I would say much of the attention you get in India, as well as the indifference, is governed by self-interest. Yet I live here, and devised ways of spending most of my time here even after going abroad to study in 1983, to the extent that, not only have I never had any intention of getting citizenship from the countries that gave me recognition, I don’t qualify for permanent residency anywhere else. I failed to fulfil the necessary obligations.

His parents were 'ordinarily resident' in the UK in 1960. Thus he could have inherited his mother's status. Perhaps he didn't bother. Still, if you have right to abode you don't need to be a permanent resident. You can come and go as you please. This can make a difference for tax purposes.  

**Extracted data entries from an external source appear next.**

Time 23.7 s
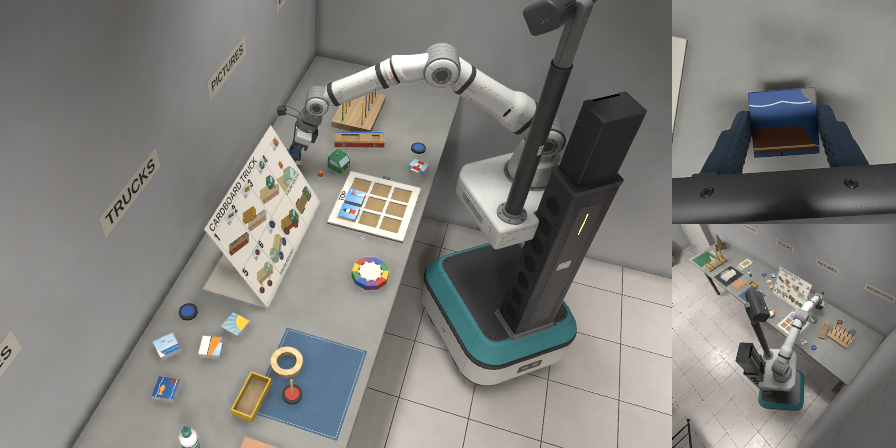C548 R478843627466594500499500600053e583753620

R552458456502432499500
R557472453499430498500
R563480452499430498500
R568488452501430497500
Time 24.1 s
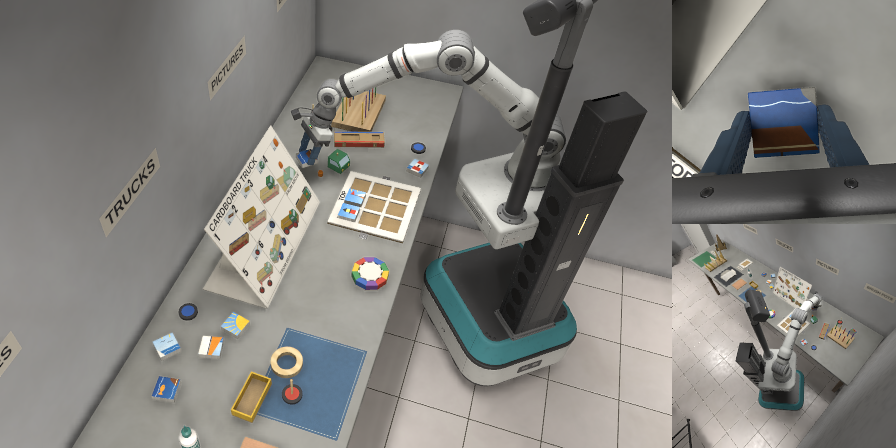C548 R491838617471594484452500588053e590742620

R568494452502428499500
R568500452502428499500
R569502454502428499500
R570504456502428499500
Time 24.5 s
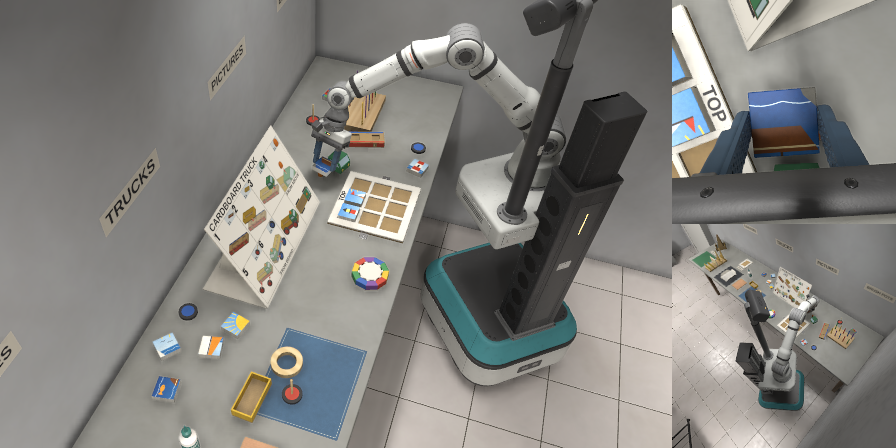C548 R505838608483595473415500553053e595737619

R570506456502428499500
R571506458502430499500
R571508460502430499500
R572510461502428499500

To me, being an Indian citizen means nothing (I’m not a citizen when I write or sing) and a great deal, because I know (though it was granted to me inadvertently for being born here) it’s a privilege which is hard to come by.

Not if you are a non-Muslim whose ancestors were from what is now Bangladesh 

I don’t give it much thought because I didn’t have to earn it. Maybe its value was overt to my parents because they were born in the age of empire;

i.e. were safe from Muslims. That changed.  

it was in colonial India itself that they and their contemporaries converted subjecthood to a powerful sense of citizenship of an India that had been and was to come.

Unless they were killed for being of the wrong religion.  

I respect Indians who have earned, and for various reasons were compelled to earn, their citizenship abroad. For me, my constant return journeys to India

only a deracinated Indian would speak of 'return journeys' rather than 'trips abroad'.  

and my resumption of life here is like a replay (undertaken hundreds of times by now) of the moment of my birth.

I don't get this. He was born in India and remained there till he went to College in England. Then he returned but took frequent trips abroad. This is true of lots of Indians who work in Software or Finance or the Merchant Marine. Amit isn't really very special at all. His 'vantage point' is of no intrinsic interest because he writes badly, sings badly and teaches worthless shite. 

Borges said 'India is larger than the world'. Amit's ego is larger than even Borges's India. But that is because he has no inkling of, or interest in, what India has signified through the ages to the rest of the world.  

In a sense, I had no choice in the matter; yet, as with the poet of ‘Suchetana’, it was desire that made me return.

In which case, Amit had a choice.  Jibanananda's poem 'Suchetana' was written after 'Direct Action Day' when Hindus killed more Muslims though the latter had started the violence, thus assuring that Calcutta would remain Indian. The poet says that he and his compatriots would work hard to rebuild their City and their Country. It would take centuries, but the work would be done. Sadly, Bengalis thought that writing poems was itself some type of productive work. It wasn't. Still, thanks to demographic replacement, Calcutta may accede to Bangladesh and begin to prosper. Fewer poems will be written but material prosperity may rise.